Now let’s implement your suggestion:
void silly_shuffle(size_t n, int a[n]) {
for (size_t i = 0; i < n; i++)
swap(a, randn(n), randn(n)); // swap two random elements
}
Notice that this is not any better than this simpler (but still wrong) version:
void bad_shuffle(size_t n, int a[n]) {
for (size_t i = 0; i < n; i++)
swap(a, i, randn(n));
}
Well, what’s wrong? Consider how many permutations these functions give you: With n (or 2×_n_ for silly_shuffle) random selections in [0, n-1], the code will “fairly” select one of _n_² (or 2×_n_²) ways to shuffle the deck. The trouble is that there are n! = _n_×(n-1)×⋯×2×1 possible arrangements of the array, and neither _n_² nor 2×_n_² is a multiple of n!, proving that some permutations are more likely than others.

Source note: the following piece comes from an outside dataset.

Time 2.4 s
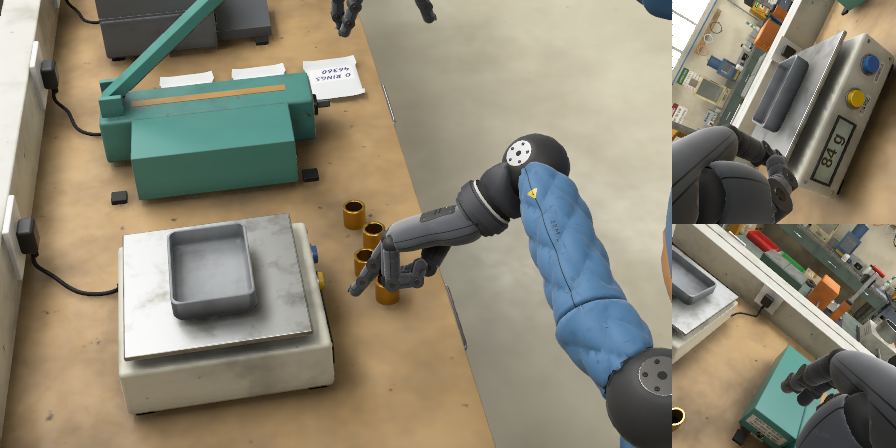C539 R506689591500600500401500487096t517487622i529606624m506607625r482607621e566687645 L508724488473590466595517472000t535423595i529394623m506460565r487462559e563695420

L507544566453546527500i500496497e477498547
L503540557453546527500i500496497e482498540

The Fisher-Yates shuffle is actually equivalent to your second suggestion, only with some optimizations that change (performance = 0, complexity = serious) to (performance = very good, complexity = pretty simple). (Actually, I’m not sure that a faster or simpler correct version exists.)

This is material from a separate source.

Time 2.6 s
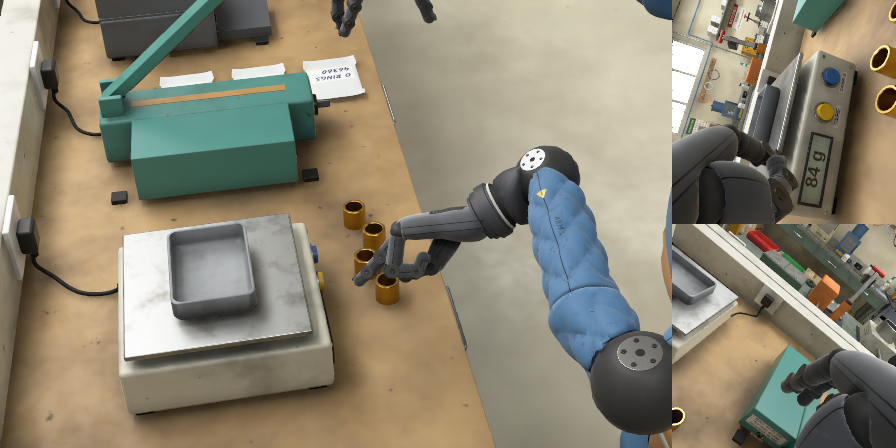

void fisher_yates_shuffle(size_t n, int a[n]) {
for (size_t i = 0; i < n; i++)
swap(a, i, i+randn(n-1-i)); // swap element with random later element
}
ETA: See also this post on Coding Horror.
There isn't a function in the C standard to randomize an array.
Look at Knuth - he has algorithms for the job.
Or look at Bentley - Programming Pearls or More Programming Pearls.
Or look in almost any algorithms book.
Ensuring a fair shuffle (where every permutation of the original order is equally likely) is simple, but not trivial.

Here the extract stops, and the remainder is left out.